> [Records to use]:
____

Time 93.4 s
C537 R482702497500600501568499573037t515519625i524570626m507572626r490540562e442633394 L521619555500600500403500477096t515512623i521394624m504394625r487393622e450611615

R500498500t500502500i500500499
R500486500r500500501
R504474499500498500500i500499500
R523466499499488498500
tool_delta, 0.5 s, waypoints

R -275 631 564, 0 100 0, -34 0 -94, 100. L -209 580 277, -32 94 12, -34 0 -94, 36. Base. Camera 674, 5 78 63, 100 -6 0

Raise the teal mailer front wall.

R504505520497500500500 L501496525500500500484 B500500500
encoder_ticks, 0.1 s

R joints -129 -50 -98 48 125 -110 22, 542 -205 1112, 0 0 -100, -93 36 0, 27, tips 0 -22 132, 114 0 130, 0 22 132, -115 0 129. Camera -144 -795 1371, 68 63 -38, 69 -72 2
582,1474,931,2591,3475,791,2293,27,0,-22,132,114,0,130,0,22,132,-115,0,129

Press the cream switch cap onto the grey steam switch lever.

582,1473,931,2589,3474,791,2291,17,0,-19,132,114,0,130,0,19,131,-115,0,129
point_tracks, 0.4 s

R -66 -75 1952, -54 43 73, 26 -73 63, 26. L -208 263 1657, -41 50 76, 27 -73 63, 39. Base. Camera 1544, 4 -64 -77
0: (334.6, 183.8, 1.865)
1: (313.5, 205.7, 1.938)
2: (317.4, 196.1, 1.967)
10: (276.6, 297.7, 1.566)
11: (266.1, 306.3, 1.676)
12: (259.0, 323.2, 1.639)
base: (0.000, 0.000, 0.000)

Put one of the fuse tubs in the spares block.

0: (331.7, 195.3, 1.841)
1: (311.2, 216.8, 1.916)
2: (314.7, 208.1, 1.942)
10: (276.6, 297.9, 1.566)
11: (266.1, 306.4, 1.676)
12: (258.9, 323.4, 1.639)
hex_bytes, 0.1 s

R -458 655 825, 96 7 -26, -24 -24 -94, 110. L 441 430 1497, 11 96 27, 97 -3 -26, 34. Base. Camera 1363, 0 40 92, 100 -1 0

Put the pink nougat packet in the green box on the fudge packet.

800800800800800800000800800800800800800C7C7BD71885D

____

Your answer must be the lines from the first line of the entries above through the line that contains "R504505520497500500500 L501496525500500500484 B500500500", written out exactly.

Time 93.4 s
C537 R482702497500600501568499573037t515519625i524570626m507572626r490540562e442633394 L521619555500600500403500477096t515512623i521394624m504394625r487393622e450611615

R500498500t500502500i500500499
R500486500r500500501
R504474499500498500500i500499500
R523466499499488498500
tool_delta, 0.5 s, waypoints

R -275 631 564, 0 100 0, -34 0 -94, 100. L -209 580 277, -32 94 12, -34 0 -94, 36. Base. Camera 674, 5 78 63, 100 -6 0

Raise the teal mailer front wall.

R504505520497500500500 L501496525500500500484 B500500500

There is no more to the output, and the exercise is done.